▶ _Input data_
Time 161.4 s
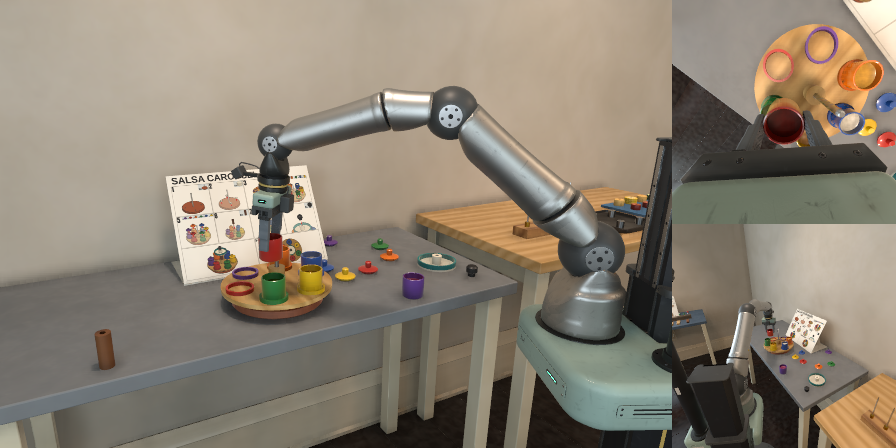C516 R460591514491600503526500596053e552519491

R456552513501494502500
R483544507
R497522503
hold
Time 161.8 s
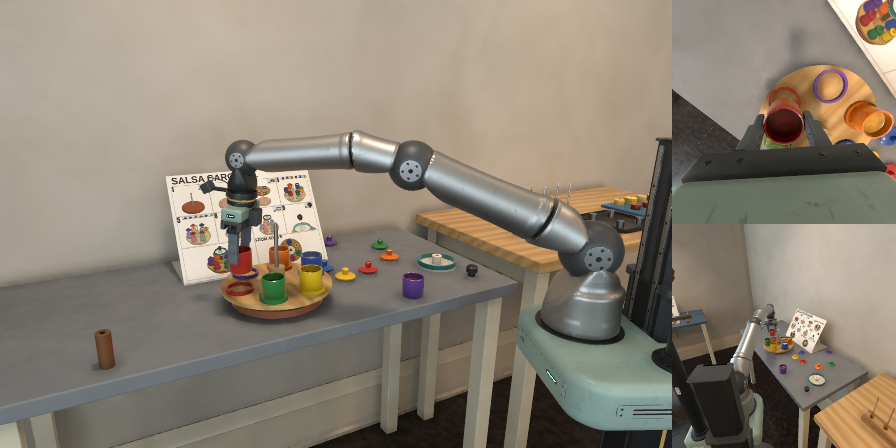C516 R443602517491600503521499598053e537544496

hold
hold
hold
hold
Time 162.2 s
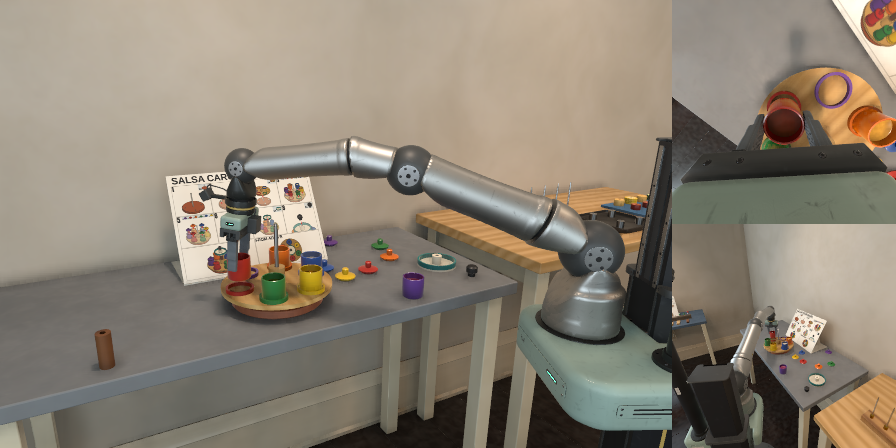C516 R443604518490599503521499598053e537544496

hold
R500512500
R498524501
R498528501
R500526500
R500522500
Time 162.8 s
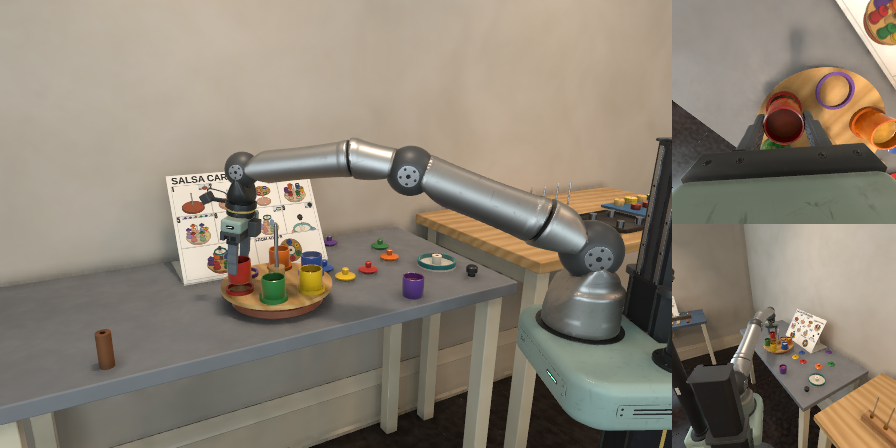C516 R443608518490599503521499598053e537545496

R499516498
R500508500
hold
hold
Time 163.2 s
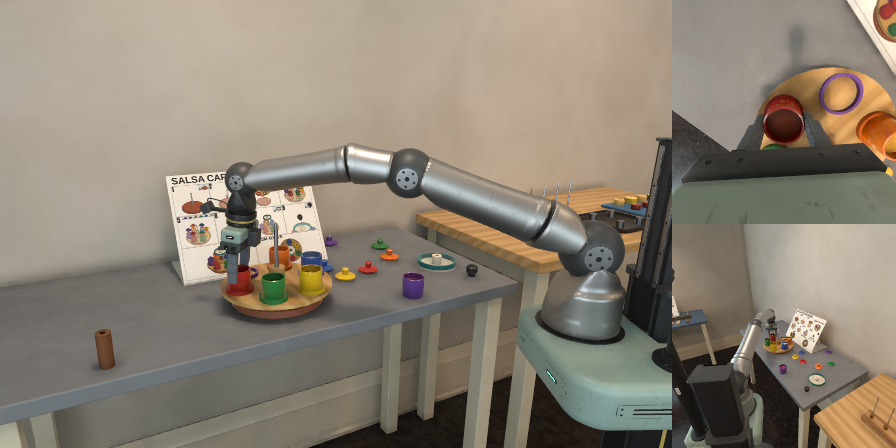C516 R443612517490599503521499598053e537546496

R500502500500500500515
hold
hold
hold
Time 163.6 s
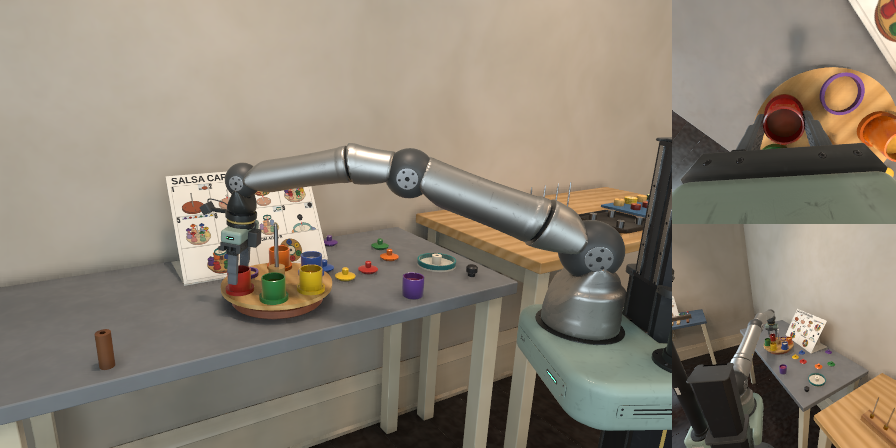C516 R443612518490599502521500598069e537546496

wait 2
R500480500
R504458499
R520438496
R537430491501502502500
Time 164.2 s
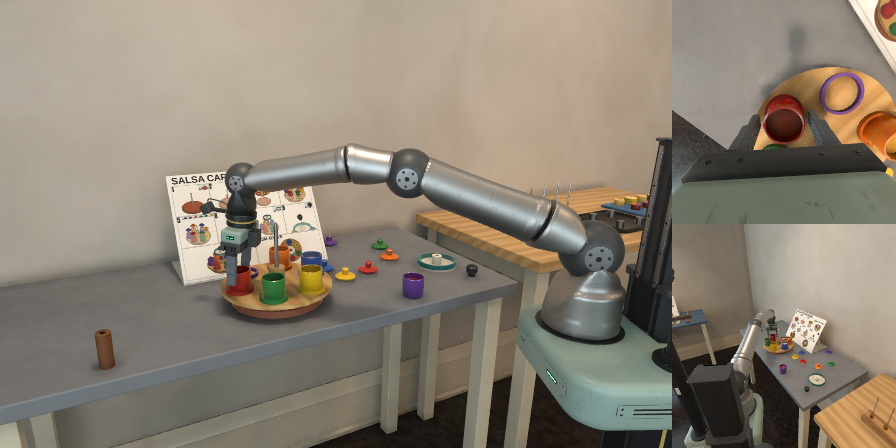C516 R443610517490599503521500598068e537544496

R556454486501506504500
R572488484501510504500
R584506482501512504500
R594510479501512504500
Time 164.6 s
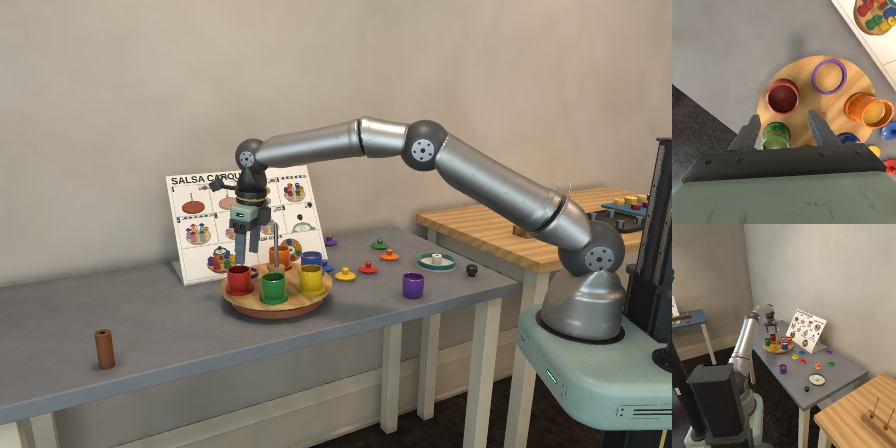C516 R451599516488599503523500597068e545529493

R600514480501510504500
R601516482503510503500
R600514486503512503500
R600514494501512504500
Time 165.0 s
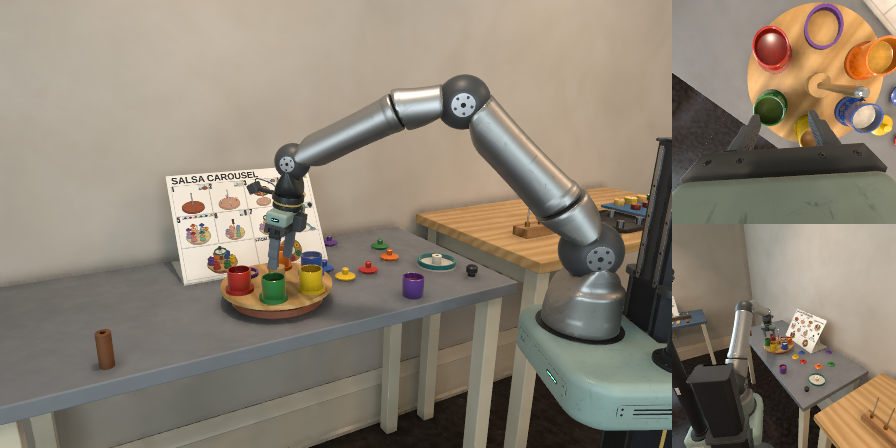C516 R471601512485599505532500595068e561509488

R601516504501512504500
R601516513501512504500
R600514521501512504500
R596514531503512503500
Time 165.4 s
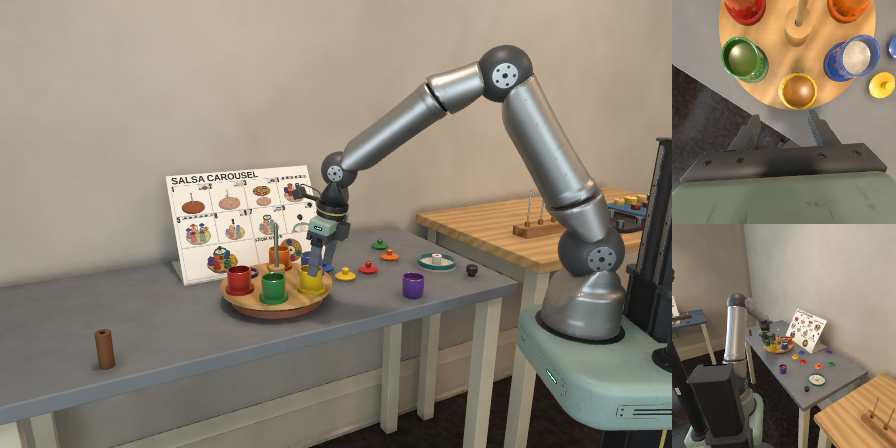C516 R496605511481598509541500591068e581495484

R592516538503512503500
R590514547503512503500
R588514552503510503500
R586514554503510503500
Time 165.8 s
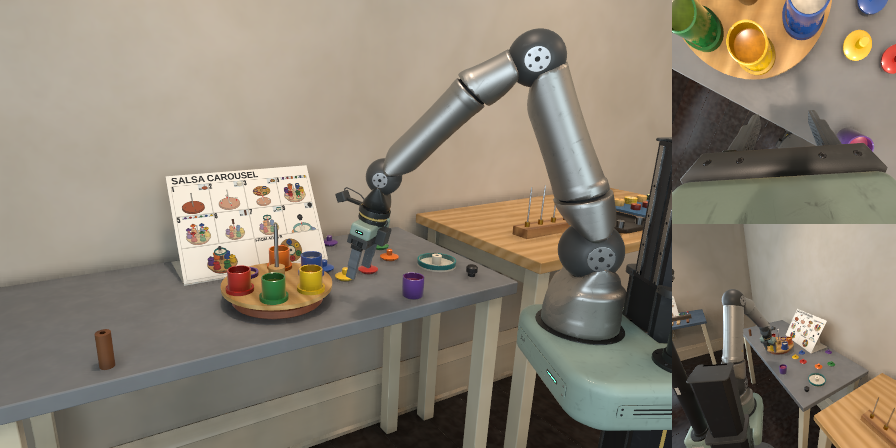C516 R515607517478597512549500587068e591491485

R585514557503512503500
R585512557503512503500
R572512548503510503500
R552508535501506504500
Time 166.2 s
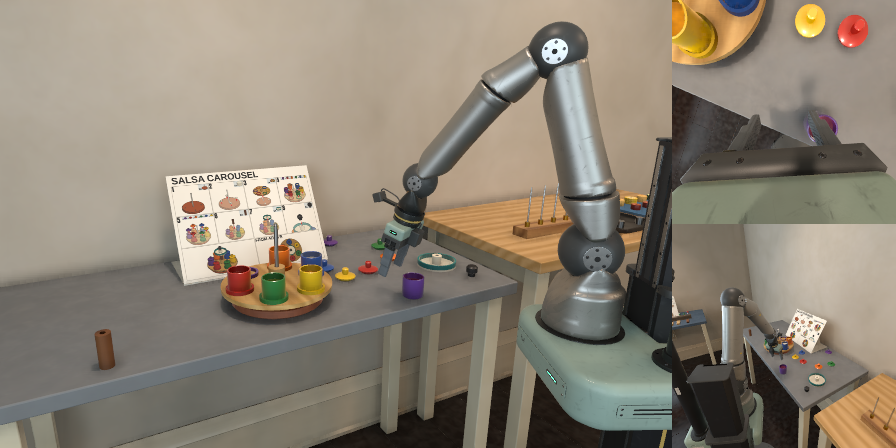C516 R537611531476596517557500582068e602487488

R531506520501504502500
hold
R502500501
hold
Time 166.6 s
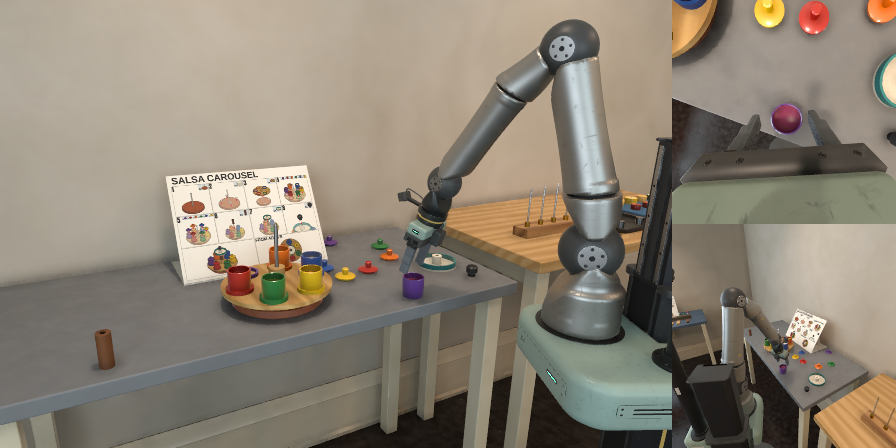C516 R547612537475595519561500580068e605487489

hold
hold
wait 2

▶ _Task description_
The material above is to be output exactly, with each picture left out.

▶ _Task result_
Time 161.4 s
C516 R460591514491600503526500596053e552519491

R456552513501494502500
R483544507
R497522503
hold
Time 161.8 s
C516 R443602517491600503521499598053e537544496

hold
hold
hold
hold
Time 162.2 s
C516 R443604518490599503521499598053e537544496

hold
R500512500
R498524501
R498528501
R500526500
R500522500
Time 162.8 s
C516 R443608518490599503521499598053e537545496

R499516498
R500508500
hold
hold
Time 163.2 s
C516 R443612517490599503521499598053e537546496

R500502500500500500515
hold
hold
hold
Time 163.6 s
C516 R443612518490599502521500598069e537546496

wait 2
R500480500
R504458499
R520438496
R537430491501502502500
Time 164.2 s
C516 R443610517490599503521500598068e537544496

R556454486501506504500
R572488484501510504500
R584506482501512504500
R594510479501512504500
Time 164.6 s
C516 R451599516488599503523500597068e545529493

R600514480501510504500
R601516482503510503500
R600514486503512503500
R600514494501512504500
Time 165.0 s
C516 R471601512485599505532500595068e561509488

R601516504501512504500
R601516513501512504500
R600514521501512504500
R596514531503512503500
Time 165.4 s
C516 R496605511481598509541500591068e581495484

R592516538503512503500
R590514547503512503500
R588514552503510503500
R586514554503510503500
Time 165.8 s
C516 R515607517478597512549500587068e591491485

R585514557503512503500
R585512557503512503500
R572512548503510503500
R552508535501506504500
Time 166.2 s
C516 R537611531476596517557500582068e602487488

R531506520501504502500
hold
R502500501
hold
Time 166.6 s
C516 R547612537475595519561500580068e605487489

hold
hold
wait 2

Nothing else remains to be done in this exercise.